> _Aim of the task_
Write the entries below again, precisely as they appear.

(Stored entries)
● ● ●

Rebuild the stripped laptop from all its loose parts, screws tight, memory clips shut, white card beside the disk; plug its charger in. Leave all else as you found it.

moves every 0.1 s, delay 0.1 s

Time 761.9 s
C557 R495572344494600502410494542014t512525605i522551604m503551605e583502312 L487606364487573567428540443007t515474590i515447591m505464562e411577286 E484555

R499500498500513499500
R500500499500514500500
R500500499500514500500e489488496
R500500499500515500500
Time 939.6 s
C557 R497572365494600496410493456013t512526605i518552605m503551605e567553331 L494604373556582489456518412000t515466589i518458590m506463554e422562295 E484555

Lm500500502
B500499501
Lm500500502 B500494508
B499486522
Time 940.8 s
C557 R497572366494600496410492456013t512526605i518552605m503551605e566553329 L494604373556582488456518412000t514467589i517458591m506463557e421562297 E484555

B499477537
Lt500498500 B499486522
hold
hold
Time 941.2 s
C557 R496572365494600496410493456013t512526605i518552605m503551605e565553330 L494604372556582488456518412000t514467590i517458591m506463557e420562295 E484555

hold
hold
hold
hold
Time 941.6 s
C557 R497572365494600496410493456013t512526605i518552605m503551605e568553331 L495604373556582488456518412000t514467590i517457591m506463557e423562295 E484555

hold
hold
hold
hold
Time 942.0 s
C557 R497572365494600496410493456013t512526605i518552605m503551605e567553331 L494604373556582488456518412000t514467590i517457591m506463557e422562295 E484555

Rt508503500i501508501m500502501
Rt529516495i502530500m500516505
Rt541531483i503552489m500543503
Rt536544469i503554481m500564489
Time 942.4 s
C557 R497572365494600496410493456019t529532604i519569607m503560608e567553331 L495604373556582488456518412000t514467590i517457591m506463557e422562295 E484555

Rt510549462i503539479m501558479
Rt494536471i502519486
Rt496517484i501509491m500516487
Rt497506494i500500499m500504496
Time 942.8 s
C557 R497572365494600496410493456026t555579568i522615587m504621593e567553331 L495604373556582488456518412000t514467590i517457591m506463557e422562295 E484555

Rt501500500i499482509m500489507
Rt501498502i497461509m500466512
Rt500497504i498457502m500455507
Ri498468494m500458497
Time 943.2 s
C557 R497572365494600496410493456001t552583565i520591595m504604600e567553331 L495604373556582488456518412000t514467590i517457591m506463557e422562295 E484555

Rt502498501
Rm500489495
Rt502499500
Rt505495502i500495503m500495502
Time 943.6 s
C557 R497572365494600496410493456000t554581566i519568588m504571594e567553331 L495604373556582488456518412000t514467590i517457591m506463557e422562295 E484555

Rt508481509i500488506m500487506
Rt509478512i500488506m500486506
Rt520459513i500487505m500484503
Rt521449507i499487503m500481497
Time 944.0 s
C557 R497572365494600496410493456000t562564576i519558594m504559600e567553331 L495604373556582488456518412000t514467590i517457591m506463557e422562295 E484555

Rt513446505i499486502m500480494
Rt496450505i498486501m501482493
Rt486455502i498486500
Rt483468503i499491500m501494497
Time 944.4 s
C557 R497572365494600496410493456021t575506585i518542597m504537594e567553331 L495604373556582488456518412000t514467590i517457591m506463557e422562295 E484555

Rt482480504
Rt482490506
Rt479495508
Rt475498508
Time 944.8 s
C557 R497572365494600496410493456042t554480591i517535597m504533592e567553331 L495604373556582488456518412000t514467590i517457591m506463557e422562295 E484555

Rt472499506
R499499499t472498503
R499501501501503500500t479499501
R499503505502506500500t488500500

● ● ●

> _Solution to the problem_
Rebuild the stripped laptop from all its loose parts, screws tight, memory clips shut, white card beside the disk; plug its charger in. Leave all else as you found it.

moves every 0.1 s, delay 0.1 s

Time 761.9 s
C557 R495572344494600502410494542014t512525605i522551604m503551605e583502312 L487606364487573567428540443007t515474590i515447591m505464562e411577286 E484555

R499500498500513499500
R500500499500514500500
R500500499500514500500e489488496
R500500499500515500500
Time 939.6 s
C557 R497572365494600496410493456013t512526605i518552605m503551605e567553331 L494604373556582489456518412000t515466589i518458590m506463554e422562295 E484555

Lm500500502
B500499501
Lm500500502 B500494508
B499486522
Time 940.8 s
C557 R497572366494600496410492456013t512526605i518552605m503551605e566553329 L494604373556582488456518412000t514467589i517458591m506463557e421562297 E484555

B499477537
Lt500498500 B499486522
hold
hold
Time 941.2 s
C557 R496572365494600496410493456013t512526605i518552605m503551605e565553330 L494604372556582488456518412000t514467590i517458591m506463557e420562295 E484555

hold
hold
hold
hold
Time 941.6 s
C557 R497572365494600496410493456013t512526605i518552605m503551605e568553331 L495604373556582488456518412000t514467590i517457591m506463557e423562295 E484555

hold
hold
hold
hold
Time 942.0 s
C557 R497572365494600496410493456013t512526605i518552605m503551605e567553331 L494604373556582488456518412000t514467590i517457591m506463557e422562295 E484555

Rt508503500i501508501m500502501
Rt529516495i502530500m500516505
Rt541531483i503552489m500543503
Rt536544469i503554481m500564489
Time 942.4 s
C557 R497572365494600496410493456019t529532604i519569607m503560608e567553331 L495604373556582488456518412000t514467590i517457591m506463557e422562295 E484555

Rt510549462i503539479m501558479
Rt494536471i502519486
Rt496517484i501509491m500516487
Rt497506494i500500499m500504496
Time 942.8 s
C557 R497572365494600496410493456026t555579568i522615587m504621593e567553331 L495604373556582488456518412000t514467590i517457591m506463557e422562295 E484555

Rt501500500i499482509m500489507
Rt501498502i497461509m500466512
Rt500497504i498457502m500455507
Ri498468494m500458497
Time 943.2 s
C557 R497572365494600496410493456001t552583565i520591595m504604600e567553331 L495604373556582488456518412000t514467590i517457591m506463557e422562295 E484555

Rt502498501
Rm500489495
Rt502499500
Rt505495502i500495503m500495502
Time 943.6 s
C557 R497572365494600496410493456000t554581566i519568588m504571594e567553331 L495604373556582488456518412000t514467590i517457591m506463557e422562295 E484555

Rt508481509i500488506m500487506
Rt509478512i500488506m500486506
Rt520459513i500487505m500484503
Rt521449507i499487503m500481497
Time 944.0 s
C557 R497572365494600496410493456000t562564576i519558594m504559600e567553331 L495604373556582488456518412000t514467590i517457591m506463557e422562295 E484555

Rt513446505i499486502m500480494
Rt496450505i498486501m501482493
Rt486455502i498486500
Rt483468503i499491500m501494497
Time 944.4 s
C557 R497572365494600496410493456021t575506585i518542597m504537594e567553331 L495604373556582488456518412000t514467590i517457591m506463557e422562295 E484555

Rt482480504
Rt482490506
Rt479495508
Rt475498508
Time 944.8 s
C557 R497572365494600496410493456042t554480591i517535597m504533592e567553331 L495604373556582488456518412000t514467590i517457591m506463557e422562295 E484555

Rt472499506
R499499499t472498503
R499501501501503500500t479499501
R499503505502506500500t488500500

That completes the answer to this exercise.